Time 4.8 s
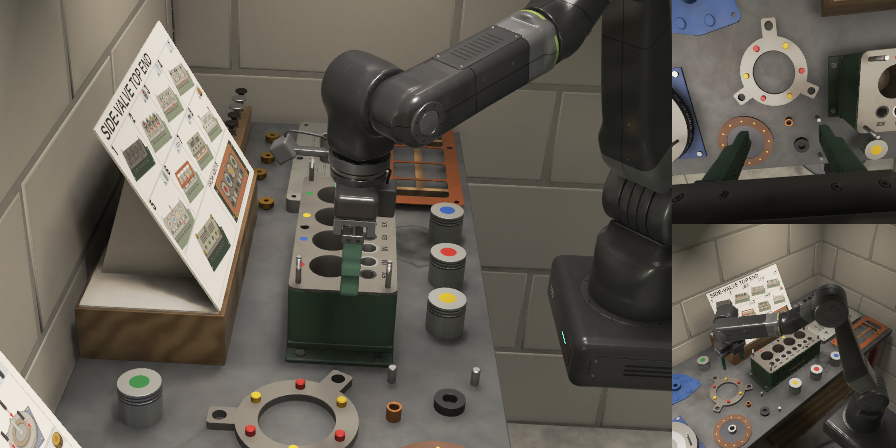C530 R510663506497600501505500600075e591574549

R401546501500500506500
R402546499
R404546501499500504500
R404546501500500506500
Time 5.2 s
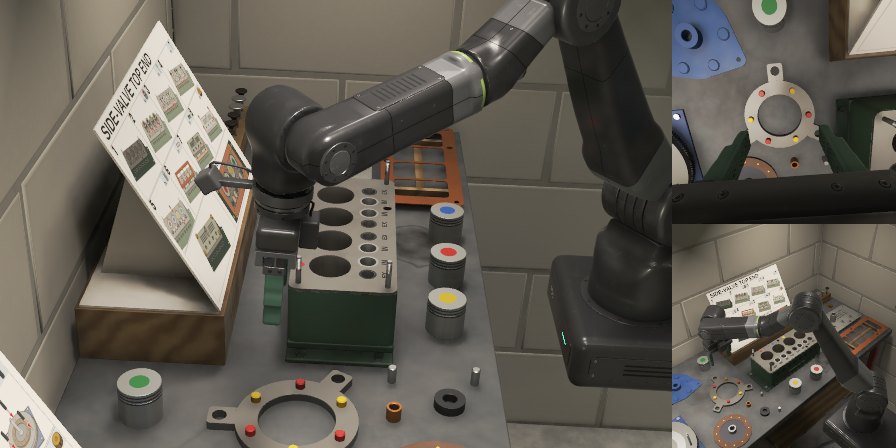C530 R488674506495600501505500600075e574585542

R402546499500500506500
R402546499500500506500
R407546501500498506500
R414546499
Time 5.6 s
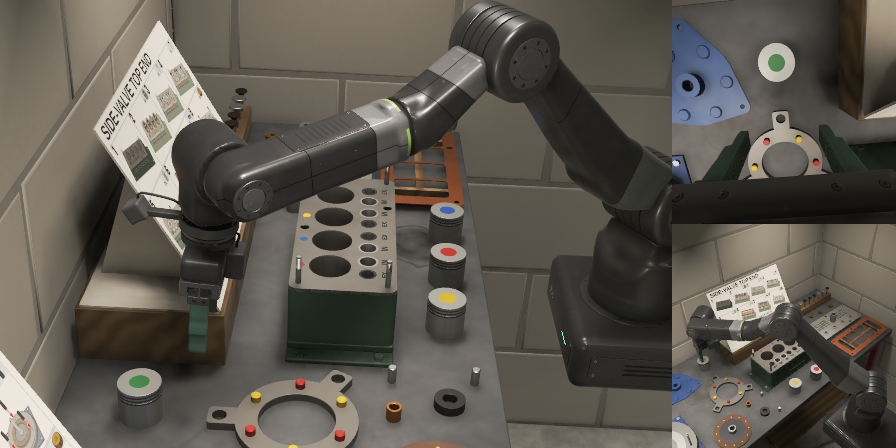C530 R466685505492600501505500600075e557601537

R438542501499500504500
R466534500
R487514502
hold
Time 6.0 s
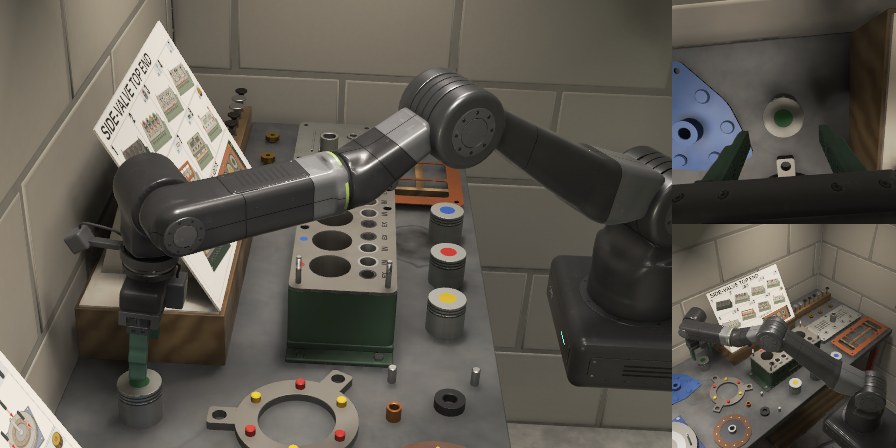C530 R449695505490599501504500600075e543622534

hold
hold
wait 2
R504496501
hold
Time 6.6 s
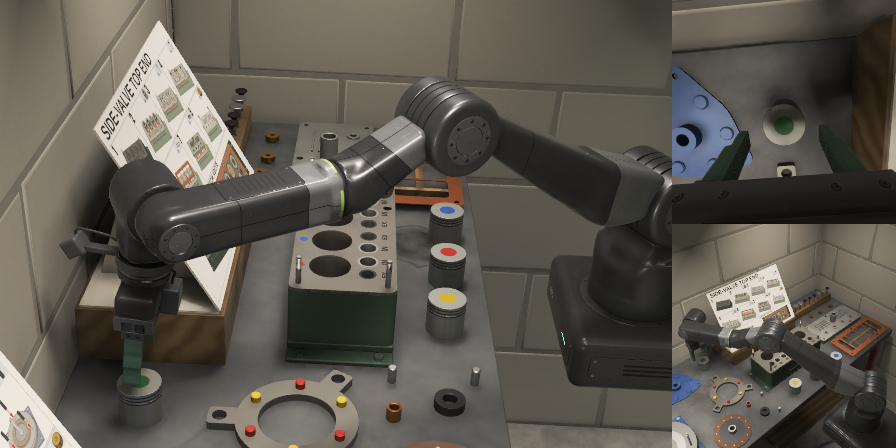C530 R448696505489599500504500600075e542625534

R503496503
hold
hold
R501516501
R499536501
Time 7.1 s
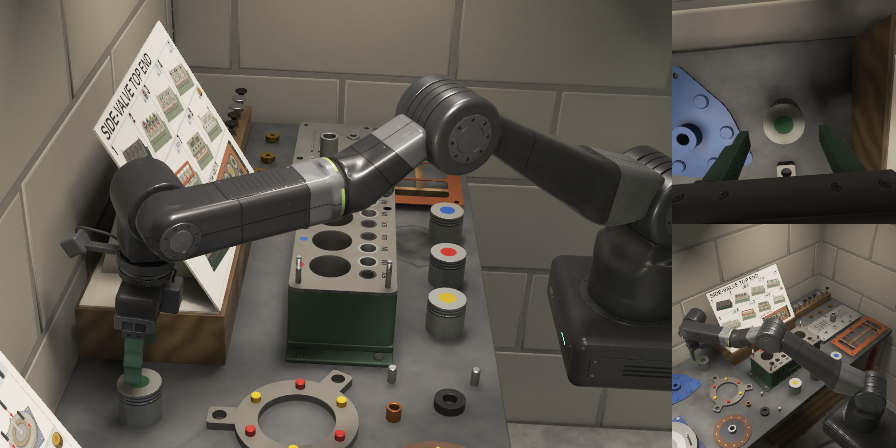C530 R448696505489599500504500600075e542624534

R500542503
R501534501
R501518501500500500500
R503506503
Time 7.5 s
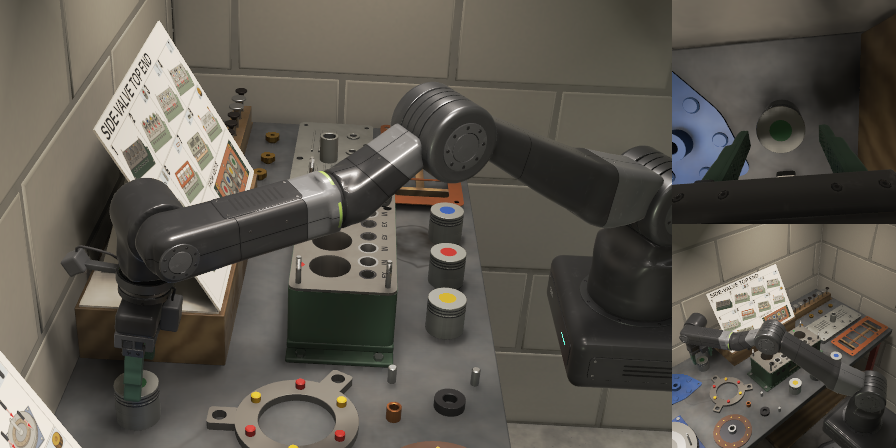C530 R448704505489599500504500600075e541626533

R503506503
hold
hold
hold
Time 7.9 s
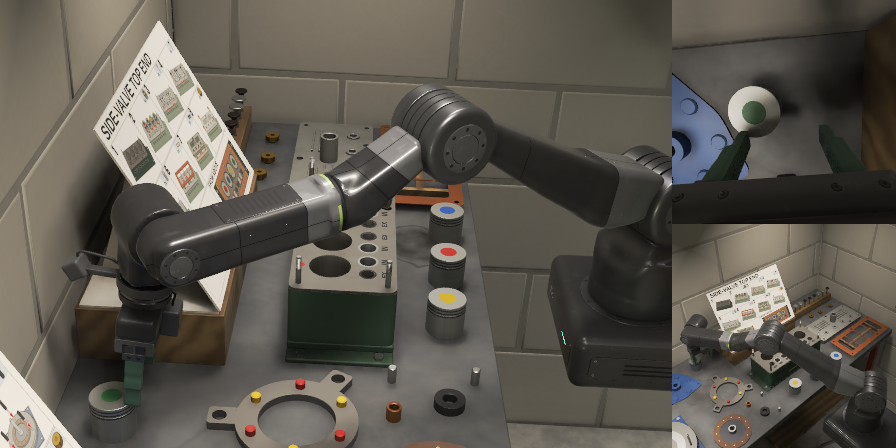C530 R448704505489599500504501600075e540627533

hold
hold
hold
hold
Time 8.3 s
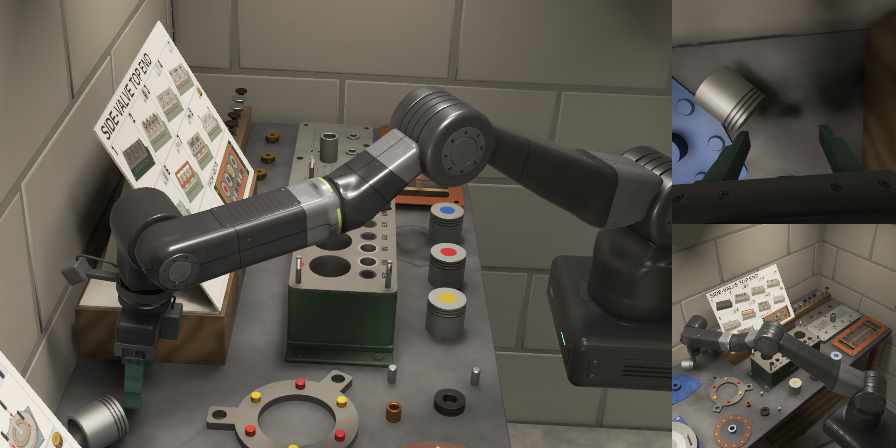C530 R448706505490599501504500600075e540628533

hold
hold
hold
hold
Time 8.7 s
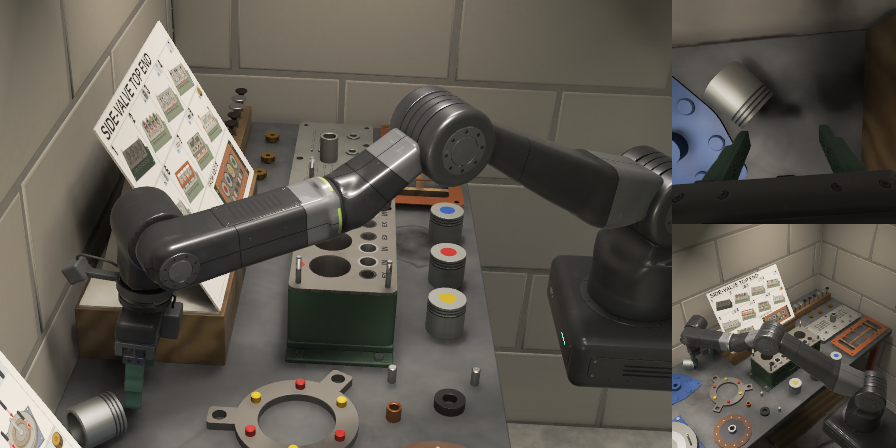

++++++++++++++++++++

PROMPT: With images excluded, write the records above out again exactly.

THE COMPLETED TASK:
Time 4.8 s
C530 R510663506497600501505500600075e591574549

R401546501500500506500
R402546499
R404546501499500504500
R404546501500500506500
Time 5.2 s
C530 R488674506495600501505500600075e574585542

R402546499500500506500
R402546499500500506500
R407546501500498506500
R414546499
Time 5.6 s
C530 R466685505492600501505500600075e557601537

R438542501499500504500
R466534500
R487514502
hold
Time 6.0 s
C530 R449695505490599501504500600075e543622534

hold
hold
wait 2
R504496501
hold
Time 6.6 s
C530 R448696505489599500504500600075e542625534

R503496503
hold
hold
R501516501
R499536501
Time 7.1 s
C530 R448696505489599500504500600075e542624534

R500542503
R501534501
R501518501500500500500
R503506503
Time 7.5 s
C530 R448704505489599500504500600075e541626533

R503506503
hold
hold
hold
Time 7.9 s
C530 R448704505489599500504501600075e540627533

hold
hold
hold
hold
Time 8.3 s
C530 R448706505490599501504500600075e540628533

hold
hold
hold
hold
Time 8.7 s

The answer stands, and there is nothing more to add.